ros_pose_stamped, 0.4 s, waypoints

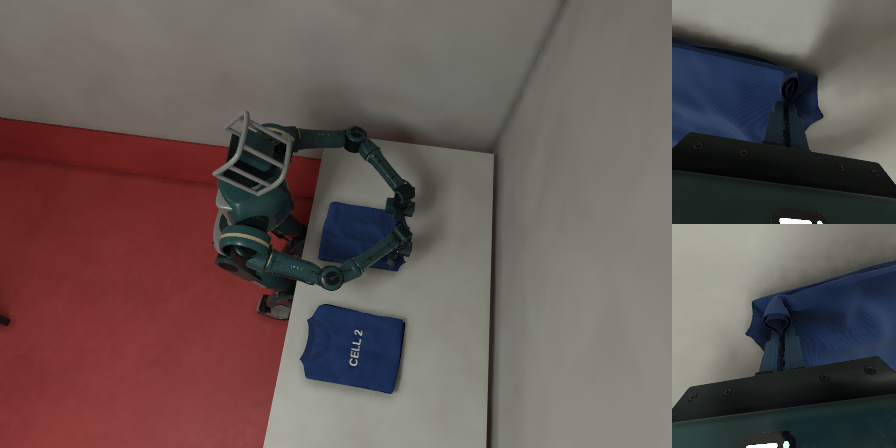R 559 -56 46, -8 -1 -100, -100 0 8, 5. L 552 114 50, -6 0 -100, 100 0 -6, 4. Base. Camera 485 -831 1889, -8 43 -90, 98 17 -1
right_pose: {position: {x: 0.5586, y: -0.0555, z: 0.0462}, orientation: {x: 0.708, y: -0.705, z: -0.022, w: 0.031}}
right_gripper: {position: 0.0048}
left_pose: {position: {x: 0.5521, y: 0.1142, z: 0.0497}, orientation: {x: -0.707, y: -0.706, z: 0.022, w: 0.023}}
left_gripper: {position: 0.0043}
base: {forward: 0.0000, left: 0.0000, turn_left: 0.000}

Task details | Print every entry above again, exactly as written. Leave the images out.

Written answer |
ros_pose_stamped, 0.4 s, waypoints

R 559 -56 46, -8 -1 -100, -100 0 8, 5. L 552 114 50, -6 0 -100, 100 0 -6, 4. Base. Camera 485 -831 1889, -8 43 -90, 98 17 -1
right_pose: {position: {x: 0.5586, y: -0.0555, z: 0.0462}, orientation: {x: 0.708, y: -0.705, z: -0.022, w: 0.031}}
right_gripper: {position: 0.0048}
left_pose: {position: {x: 0.5521, y: 0.1142, z: 0.0497}, orientation: {x: -0.707, y: -0.706, z: 0.022, w: 0.023}}
left_gripper: {position: 0.0043}
base: {forward: 0.0000, left: 0.0000, turn_left: 0.000}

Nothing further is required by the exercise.